Actualisé 08.05.2008 à 18:12

Une nouvelle flambée de violence paralyse le Liban

A Beyrouth, les routes sont
bloquées, l'aéroport est fermé et il y a des accrochages armés. Le pays est au bord du chaos.

Privé de chef d'Etat depuis le 24 novembre, le Liban, qui traverse une crise politique aiguë, est une nouvelle fois aux prises avec la violence. Mercredi, une grève générale pour des revendications salariales avait déjà dégénéré à Beyrouth.

Hier, la situation s'est encore détériorée. Le pays était littéralement paralysé, de nombreuses routes étant rendues impraticables par des murs de pneus en flammes.

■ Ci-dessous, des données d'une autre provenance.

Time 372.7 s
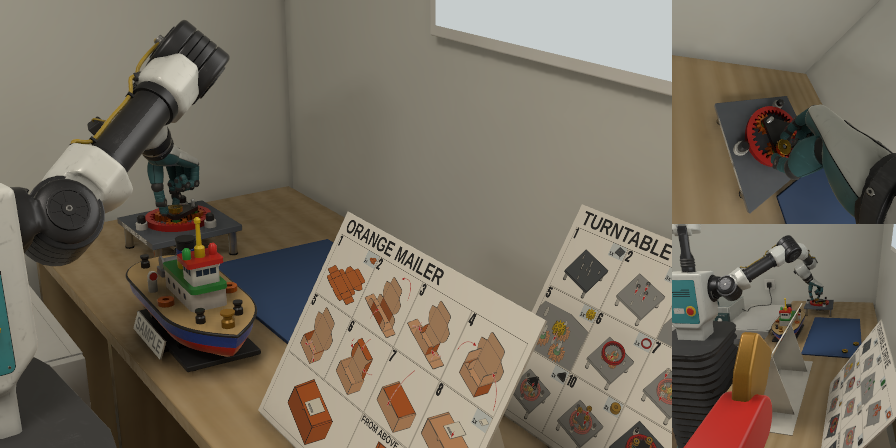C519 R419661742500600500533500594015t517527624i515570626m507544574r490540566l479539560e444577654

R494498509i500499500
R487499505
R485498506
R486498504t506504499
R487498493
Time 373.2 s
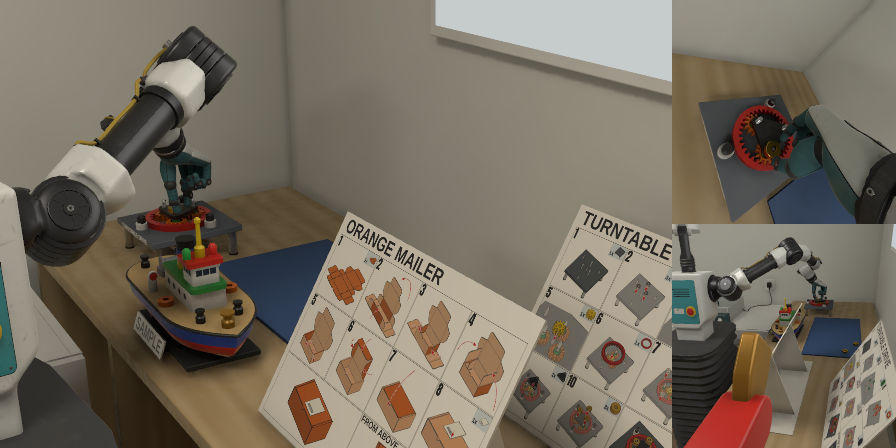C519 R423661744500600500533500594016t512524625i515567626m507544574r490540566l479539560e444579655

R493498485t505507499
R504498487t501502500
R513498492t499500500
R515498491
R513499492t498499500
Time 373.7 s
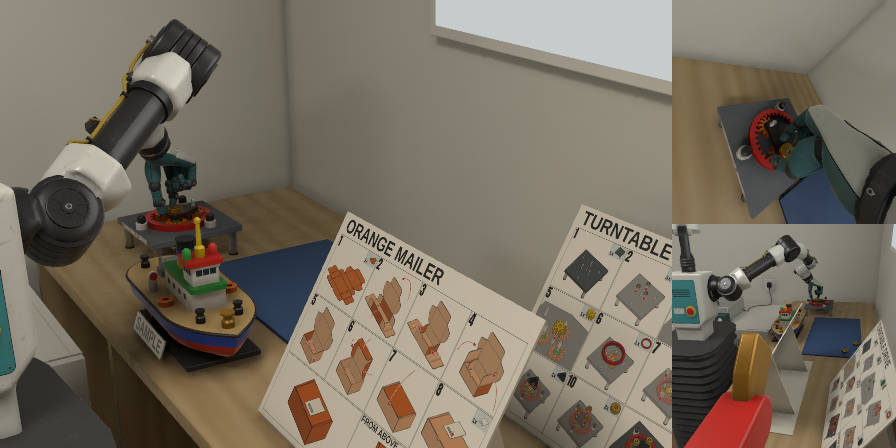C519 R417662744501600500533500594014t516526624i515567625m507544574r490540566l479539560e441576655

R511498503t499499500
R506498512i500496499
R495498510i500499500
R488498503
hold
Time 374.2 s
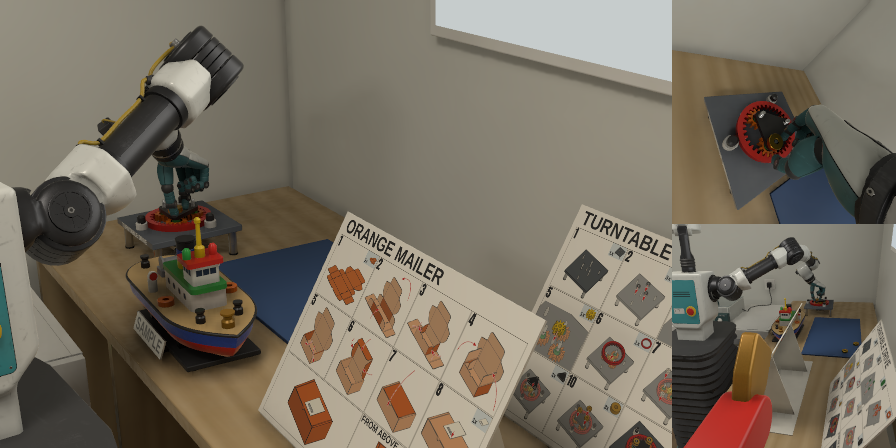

L'aéroport international de Beyrouth était fermé, de même que de nombreux commerces et écoles, alors que des combats armés entre partisans de l'opposition et de la majorité antisyrienne s'étendaient à plusieurs villes du pays. L'armée libanaise a prévenu qu'une escalade risquait de porter atteinte à son unité. «Si la situation se poursuit, tout le monde perdra.»

Hassan Nasrallah, le chef du Hezbollah, fer de lance de l'opposition, a déclaré hier que les récentes décisions prises par le gouvernement à l'encontre de la formation chiite (enquête sur un réseau de télécommunications installé par le Hezbollah à travers le pays, limogeage du chef de la sécurité de l'aéroport) étaient une «déclaration de guerre».

Peu après ce discours, de violents affrontements à la roquette de type RPG et aux armes automatiques ont éclaté dans des quartiers de Beyrouth.

Face à cette escalade, plusieurs capitales arabes ont fait part de leur inquiétude et appelé au calme.